ですが、乳酸菌の場合は免疫系に作用するのは菌そのものに含まれているので加熱処理された死菌でも効果が期待できます。
生きた菌が腸内でどう働くかはまだ分かっていないことが多く未解明なので、高価の安定性で言えば死菌のほうが良いとも言えます。
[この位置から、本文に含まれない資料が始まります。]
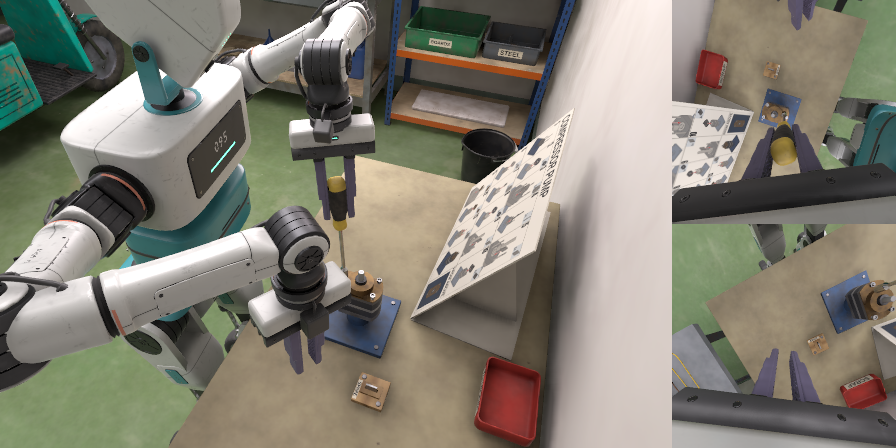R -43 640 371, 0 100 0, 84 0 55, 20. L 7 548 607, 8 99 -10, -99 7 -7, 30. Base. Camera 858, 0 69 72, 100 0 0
では、実際に売られている商品について見ていきたいと思います。
これからヨーグルトや乳酸菌飲料を選ぶ際の参考にしてみてはどうでしょうか。
ヨーグルトや乳酸菌飲料大図鑑
整腸作用
排便回数などで有効性を自分で確認できる
明治ブルガリアヨーグルトLB81
排便回数や量の改善が実験で認められ1996年にトクホに認定されました。
ビビダスプレーンヨーグルト
生菌を含むので腸内のビフィズス菌を増やし腸内環境を整える作用で96年にトクホに認定されました。
ナチュレ恵
小腸由来の乳酸菌のガセリ菌と大腸に生息するビフィズス菌の両方を含みます。
トクホ商品であり腸管全体の整腸効果を謳う商品になります。
ピルクル400
耐酸性のある乳酸菌の働きによって排便回数の増加や糞便内アンモニア量が減少tの実験結果によってトクホに認定されています。
豆乳グルト
豆乳を発酵した乳成分不使用のヨーグルトです。
植物性乳酸菌によって整腸作用を謳っています。
ビフィズスプレーンヨーグルト
耐酸性のあるビフィズス菌BB-12を含む整腸作用を謳うイオンのトップバリュのヨーグルトです。
睡眠・ストレス
未解明な点が多いですが、脳腸相関で注目されています。
Yakult1000
シロタ株1000憶個配合で小腸に作用します。
睡眠時間の増加や熟睡度が向上し睡眠中のコルチゾール濃度からストレス値の減少も確認されているようです。
ピルクルミラクルケア
睡眠の質改善と疲労感軽減を謳っています。
よつ葉北海道のむヨーグルト やさしい甘さ
ストレスと睡眠の両対応を謳っています。
届く強さの乳酸菌W
睡眠の質と腸内環境の改善を謳っています。
免疫機能
守る働く乳酸菌W
免疫調節に重要なプラズマサイトイド樹状細胞やNK細胞の働きを活性化し鼻の不快感も改善が期待できます。
キリン おいしい免疫ケア
プラズマ乳酸菌がプラズマサイトイド樹状細胞を活性化し免疫機能維持を謳っています。
内臓脂肪
恵 ガセリ菌SP株ヨーグルト
小腸で脂肪の粒子を大きくすることで小腸に吸収されにくくなり、内臓脂肪の蓄積を抑えてくれるようです。
明治脂肪対策ヨーグルト
BMI25以上30未満の肥満気味の男女で12週間摂取した際、腹部総脂肪が摂取前よりも有意に低減したようです。
ラクトスマート
関与成分の研究では、内臓脂肪の免疫と総脂肪面積が減少したようです。
胃の負担軽減
明治プロビオヨーグルトLG21
ヘリコバクターピロリの活動を抑制する効果が謳われています。
BF-1
ヒト試験では、92.3%の人で上腹部負担が軽減したそうです。
尿酸値を抑える
明治プロビオヨーグルトPA-3
プリン体と同時摂取で通常のヨーグルトより尿酸値の変化量が少なかったそうです。
口腔環境改善
ロイテリヨーグルト
口腔フローラの改善を謳っています。
記憶力の維持
メモリービフィズス記憶対策ヨーグルト
関与成分のケイン急では50~79歳の中高年層で即時記憶、遅延記憶、視空間・構成の3領域で認知機能が向上したそうです。
血管の柔軟性維持
LKMヨーグルトBV
血管拡張反応で柔軟性を評価しBMIが高めの人で有意に改善したそうです。